What is "good standing" - and why can it affect your right to do business in the US?
Article 4 minute read

What is "good standing" - and why can it affect your right to do business in the US?

21 July 2014

The American concept of operating in good standing doesn't just affect your rights; it can result in fines, loss of access to the court system, even the loss of rights to your own business name.

Our expert looks at how you can manage your entity status.

When a business owner chooses to form a corporation, LLC or LP, in the eyes of the state it is “organising” a business entity.

Once a business has been granted the right to do business in the state where it was organised, it can then secure the right to do business in other states by “qualifying” and obtaining a certificate of authority. This usually entails appointing a registered agent, filing required forms and paying fees to every state it wants to do business in.

The duly-recognised business entity must then comply with ongoing states’ rules for reporting income, directors and officers and the like, and paying taxes. Companies that comply with these requirements will have their entity designated as being in “good standing” on those states’ records. Entities that do not comply will have their entity status deemed delinquent, void, suspended, or dissolved. The actual designation depends upon the state, which requirement the entity has failed to comply with and how long it has been out of compliance.

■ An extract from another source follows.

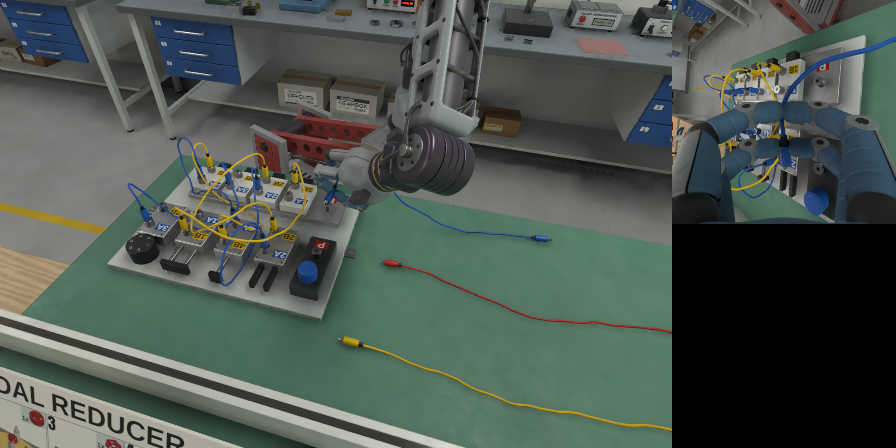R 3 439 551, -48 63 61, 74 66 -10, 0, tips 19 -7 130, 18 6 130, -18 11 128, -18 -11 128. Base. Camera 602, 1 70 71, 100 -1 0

Changes in entity status: the good, the bad, and the ugly facts

An entity’s status can change several times during its business lifecycle. There are two categories of entity status changes: voluntary and adverse. Voluntary status changes are those that are driven by the business itself, such as expanding into new locations, leaving old ones, dissolving the business, or merging with or acquiring other businesses.

Adverse status changes are involuntary. They result from being out of compliance with state laws or requirements. All states designate different levels for adverse status. For example, Delaware, considered a business-friendly state, has several levels of entity status which allow ample opportunity for correction. Other states are stricter; for example, in Nebraska, a company’s status is either “good” or “void.” If a company doesn’t file its biennial report by the due date, its right to do business there is automatically revoked on the very next day.

Adverse status changes can damage your ability to do business

Any entity status other than “good standing” indicates a compliance problem. Usually, problems are discovered at the worst possible time - when a business is in the middle of an expansion, a merger or an acquisition. The consequences of not being in good standing are serious, and there is a lot at stake.

  • Possible loss of access to courts: In many states, if a company loses its good-standing status, it may not bring a lawsuit in that state until good standing is restored.
  • Difficulties in securing capital and financing:  Most financing companies view a loss of good standing as an increased risk, and many lenders will not approve new financing to a company that is not in good standing.
  • Tax Liens: Adverse entity status due to non-payment of taxes can result in a tax lien. Lenders are extremely wary of tax liens since they take priority over other liens.
  • Loss of name rights: Once an entity loses its good standing status, it risks losing the right to use its name in the state. Other companies may be able to acquire the rights to its name while a company is side lined due to loss of good standing. 
  • Fines and penalties: States impose fines and penalties on companies that don’t comply with the requirements that led to the loss of good standing. These can really add up, as cash-strapped governments have been steadily increasing their fines and penalties in recent years.
  • Personal liability: In addition to fines and penalties levied on a company not in “good standing,” some states also hold individuals personally liable for conducting business on behalf of a company while it has a “revoked” status. These penalties can be stiff, ranging from $500 to $5,000 for each officer, director or employee who knowingly acted on behalf of the non-complying company.

Engaging a full-service registered agent could help

At the time a business is formed or qualified, all states require every company to name a registered agent, which serves as the recipient of legal, tax and other official notifications from the state. Some registered agents offer the most basic service of simply forwarding these legal and official notices on to the business; in contrast, full-service agents also provide a complete range of business compliance services.

A full-service registered agent is uniquely positioned to be your compliance partner. It is acquainted with the types of entities you formed, the types of businesses you are in, and the jurisdictions in which your entities operate. A full-service registered agent also has the expertise, resources and relationships with the state governments to help you stay ahead of your compliance needs.

The full-service registered agent will also:

  • Provide tools and services that automate entity monitoring and notify you about any status changes to your entities
  • Track developments in state laws and requirements, and automatically 
  • Alert you when there are changes in the law that impact your business
  • Provide follow up communications to advise you of new compliance procedures.